Although the model operates based on some acceptable assumptions, it presents a promising opportunity to investigate the use of a single PPG signal. Establishing a population-specific database of neonates in Manizales could enhance the coherence of the correlations and refine the algorithm further. This study bridges the gap in neonatal BP monitoring by integrating non-invasive PPG-based estimation into IoT devices, offering scalable solutions for telehealth.

It is important to highlight that neonatal monitoring involves unique challenges, particularly considering the delicate condition of newborns. For instance, preterm neonates often experience respiratory deficiencies, requiring supplemental oxygen until their lungs fully mature. Additionally, their smaller size compared to term neonates presents challenges in sensor placement, potentially affecting the accuracy and reliability of data acquisition. These factors highlight the need for further research to evaluate the performance of the proposed technology under such conditions. Ensuring its proper operation in scenarios involving preterm neonates is critical to its broader adoption in neonatal care.

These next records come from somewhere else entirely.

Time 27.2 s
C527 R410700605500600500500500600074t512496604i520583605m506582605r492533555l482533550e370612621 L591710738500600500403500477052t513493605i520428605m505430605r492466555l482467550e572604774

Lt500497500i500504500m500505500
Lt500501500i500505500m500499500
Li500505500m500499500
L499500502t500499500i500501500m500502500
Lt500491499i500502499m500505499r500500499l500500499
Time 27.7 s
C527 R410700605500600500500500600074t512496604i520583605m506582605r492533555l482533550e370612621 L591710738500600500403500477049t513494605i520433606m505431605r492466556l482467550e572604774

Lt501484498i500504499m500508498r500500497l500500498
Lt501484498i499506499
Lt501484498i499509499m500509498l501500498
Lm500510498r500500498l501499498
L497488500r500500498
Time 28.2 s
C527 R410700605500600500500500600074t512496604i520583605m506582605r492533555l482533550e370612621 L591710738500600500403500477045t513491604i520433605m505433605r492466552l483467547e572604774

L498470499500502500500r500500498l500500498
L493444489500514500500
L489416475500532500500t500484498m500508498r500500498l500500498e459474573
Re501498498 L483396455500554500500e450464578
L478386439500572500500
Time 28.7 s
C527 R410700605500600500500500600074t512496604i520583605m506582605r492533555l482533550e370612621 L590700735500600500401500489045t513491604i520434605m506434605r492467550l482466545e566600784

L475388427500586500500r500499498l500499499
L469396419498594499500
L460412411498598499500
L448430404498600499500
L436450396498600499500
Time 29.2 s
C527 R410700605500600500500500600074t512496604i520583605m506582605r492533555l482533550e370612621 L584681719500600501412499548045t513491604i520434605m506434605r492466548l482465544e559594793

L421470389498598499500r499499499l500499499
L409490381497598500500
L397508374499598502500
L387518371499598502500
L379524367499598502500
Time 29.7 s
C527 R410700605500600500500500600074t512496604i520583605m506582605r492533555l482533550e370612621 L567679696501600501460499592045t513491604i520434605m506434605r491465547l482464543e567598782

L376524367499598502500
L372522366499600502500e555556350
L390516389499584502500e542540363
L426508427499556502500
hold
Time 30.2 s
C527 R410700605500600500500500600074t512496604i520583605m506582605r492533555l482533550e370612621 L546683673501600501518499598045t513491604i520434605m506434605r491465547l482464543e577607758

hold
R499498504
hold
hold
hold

This study directly addresses the lack of neonatal-specific models for blood pressure estimation using photoplethysmographic signals—a gap that remains despite the extensive use of such models in adult populations. By adapting the signal-processing pipeline and physiological modeling to reflect the unique hemodynamic characteristics of neonates, and by integrating the system into an IoT-enabled telecare framework, this work proposes a clinically relevant and technologically viable solution. To the best of our knowledge, this constitutes one of the first comprehensive implementations that validates a PPG-based BP estimation model in neonates under real-world domiciliary conditions.

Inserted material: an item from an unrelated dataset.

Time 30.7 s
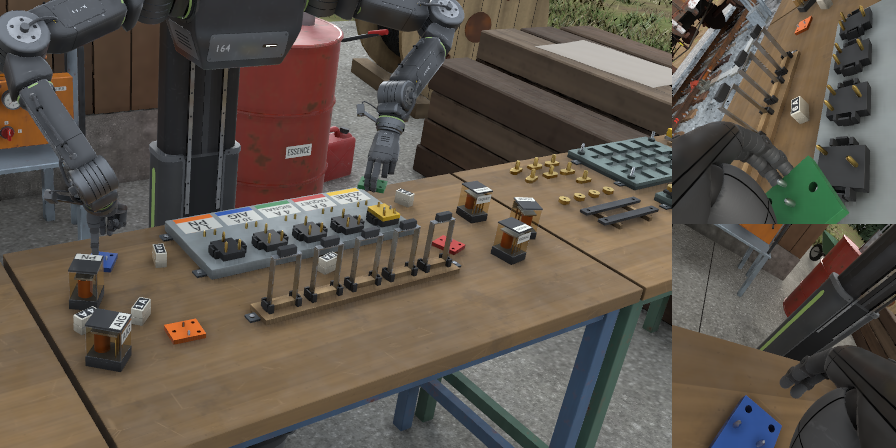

Future research should also focus on long-term monitoring and the detection of cardiac events, which are critical for improving neonatal care. Additionally, implementing the Windkessel model for BP calculation from neonatal PPG signals requires further investigation into defining its input parameters, understanding how these parameters evolve during patient development, and determining the optimal frequency of calibration needed to ensure reliable BP estimation. Exploring these aspects will be essential for generating accurate alarms and maintaining performance within the normal range of this physiological variable.

The evaluation of three different hardware platforms underscores the importance of aligning algorithmic complexity with hardware capabilities. While the Raspberry Pi 4 proved suitable for the current implementation, further optimization of the algorithm could enable its integration into more resource-constrained platforms, such as the ESP32 or similar microcontrollers. Nonetheless, additional development and tests are needed to determine the appropriate performance.

In summary, this work presents a proof of concept for estimating blood pressure in neonates using photoplethysmography (PPG) and physiological modeling through an IoT-integrated telecare system. The results demonstrate technical feasibility and suggest potential clinical utility. However, it is important to emphasize that this is a feasibility-level study with a limited dataset, and further validation is required. Future work should involve larger and more diverse neonatal populations, as well as clinical trials to assess the reliability, generalizability, and clinical applicability of the proposed system in real-world scenarios.